The goal of this ventilation approach is no longer to have a ‘normal’ blood gas, but rather to achieve a PaCO₂ range of 48-55 mmHg and a pH > 7.2. The inspired fraction of oxygen is aggressively decreased to maintain oxygen saturation values above 92 % and PaO₂ levels > 60 mmHg.

Mechanical breaths are withdrawn from the infant as he/she contributes to the overall minute ventilation with spontaneous respiration; the ultimate goal being ventilation without assistance.

These goals are accomplished with a combination of newer ventilator technologies and the early use of a therapy that has been around for thirty years now: nasal continuous positive airway pressure (NCPAP).

The set pressure in time-cycled pressure-limited ventilation becomes a derivative of the infant’s disease state and response to therapies. Once the infant has reached sufficiently low support, extubation to NCPAP allows for spontaneous respiration while stabilizing the infant’s thorax and preventing atelectasis.

One of the most important additions to ventilator technology has been the addition of a pneumotachometer into the circuit itself. Not only does the information gathered give important insight into the disease process, but it also allows the care team to carefully deliver physiological tidal volumes.

A collection of the newer ventilators now incorporate the information from the pneumotachometer and a set tidal volume to deliver a consistent volume at the lowest possible pressure. This mode of ventilation has a variety of names depending upon the manufacturer, and the settings are slightly different among the different makers, but the concept is the same.

The patient receives a set volume every breath and the ventilator determines the pressure needed to deliver that breath based upon measurements made during prior delivered breaths. These breaths are delivered along with the patient’s own effort in a synchronized fashion.

The potential benefits are great to the neonate, allowing weaning from the support of the machine as the infant’s lung disease improves. This could be particularly beneficial to the newborn premature infant that has recently received surfactant.

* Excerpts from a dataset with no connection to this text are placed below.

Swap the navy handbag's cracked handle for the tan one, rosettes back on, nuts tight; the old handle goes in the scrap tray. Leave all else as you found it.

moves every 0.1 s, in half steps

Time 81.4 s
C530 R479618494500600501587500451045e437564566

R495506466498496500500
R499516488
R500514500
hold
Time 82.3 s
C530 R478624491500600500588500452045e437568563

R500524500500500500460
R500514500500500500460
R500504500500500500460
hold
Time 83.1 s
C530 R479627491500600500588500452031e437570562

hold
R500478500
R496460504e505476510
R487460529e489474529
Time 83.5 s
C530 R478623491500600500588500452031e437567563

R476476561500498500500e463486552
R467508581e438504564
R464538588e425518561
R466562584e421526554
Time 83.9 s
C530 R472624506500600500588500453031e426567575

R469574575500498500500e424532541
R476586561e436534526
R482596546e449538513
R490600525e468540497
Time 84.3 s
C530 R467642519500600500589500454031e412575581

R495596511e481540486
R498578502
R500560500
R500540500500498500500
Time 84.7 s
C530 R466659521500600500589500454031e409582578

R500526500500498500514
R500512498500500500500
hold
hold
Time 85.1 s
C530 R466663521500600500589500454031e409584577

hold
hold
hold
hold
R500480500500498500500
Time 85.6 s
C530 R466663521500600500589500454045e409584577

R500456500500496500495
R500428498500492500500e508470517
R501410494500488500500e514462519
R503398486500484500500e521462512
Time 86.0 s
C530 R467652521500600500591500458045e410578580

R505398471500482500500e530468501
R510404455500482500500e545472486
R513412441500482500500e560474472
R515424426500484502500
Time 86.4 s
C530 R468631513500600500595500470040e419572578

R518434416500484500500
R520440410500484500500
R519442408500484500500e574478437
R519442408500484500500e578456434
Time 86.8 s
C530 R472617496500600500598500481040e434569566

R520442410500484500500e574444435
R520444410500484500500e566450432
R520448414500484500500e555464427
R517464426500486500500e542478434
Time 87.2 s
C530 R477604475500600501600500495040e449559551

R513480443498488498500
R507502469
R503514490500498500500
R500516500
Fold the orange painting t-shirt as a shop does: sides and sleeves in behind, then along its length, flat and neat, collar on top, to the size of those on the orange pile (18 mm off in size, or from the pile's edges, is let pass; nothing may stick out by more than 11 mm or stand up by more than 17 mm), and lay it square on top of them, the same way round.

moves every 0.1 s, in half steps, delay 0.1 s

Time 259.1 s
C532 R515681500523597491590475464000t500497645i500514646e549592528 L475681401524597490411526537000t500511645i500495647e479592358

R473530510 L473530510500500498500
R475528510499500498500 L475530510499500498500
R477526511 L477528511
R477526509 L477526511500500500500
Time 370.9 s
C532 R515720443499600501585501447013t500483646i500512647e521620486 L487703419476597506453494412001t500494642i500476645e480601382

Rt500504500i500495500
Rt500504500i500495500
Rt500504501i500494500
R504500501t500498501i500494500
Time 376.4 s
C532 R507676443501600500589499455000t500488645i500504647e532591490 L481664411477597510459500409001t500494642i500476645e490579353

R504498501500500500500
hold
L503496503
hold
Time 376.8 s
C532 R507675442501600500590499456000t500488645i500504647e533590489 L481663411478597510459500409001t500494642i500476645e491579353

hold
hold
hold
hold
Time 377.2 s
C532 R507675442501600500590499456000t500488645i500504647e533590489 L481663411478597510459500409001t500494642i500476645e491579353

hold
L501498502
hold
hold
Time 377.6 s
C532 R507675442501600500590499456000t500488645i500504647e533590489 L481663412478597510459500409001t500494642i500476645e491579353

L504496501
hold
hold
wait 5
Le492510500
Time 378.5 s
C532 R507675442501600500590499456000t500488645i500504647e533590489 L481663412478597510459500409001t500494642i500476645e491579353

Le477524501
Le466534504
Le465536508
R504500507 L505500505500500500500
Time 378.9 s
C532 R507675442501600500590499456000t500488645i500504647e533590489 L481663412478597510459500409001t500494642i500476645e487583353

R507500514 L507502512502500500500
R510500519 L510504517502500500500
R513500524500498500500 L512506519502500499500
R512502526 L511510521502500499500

A recent study published by Herrera et al demonstrated the effectiveness of this mode in a population of very-low-birth-weight infants.

In this study the short-term use of volume guarantee led to automatic weaning from mechanical support while maintaining ventilation and oxygenation [30].

Approaching the management of infants with lung disease in this manner is still evolving, and more randomized controlled trials need to be conducted to establish the benefit and safety of this approach.

Ideally, the management strategy for infants with lung disease would combine the above-mentioned approaches and technologies with available continuous monitoring of the infant’s PaCO₂ by either end tidal carbon dioxide measurements or transcutaneous measurement of the tcpCO₂.

In combination with continuous monitoring of the infant’s hemoglobin saturation via pulse oximetry this would allow the care team to be more responsive to the changing nature of the infant with lung disease while facilitating rapid adjustments in the infant’s support.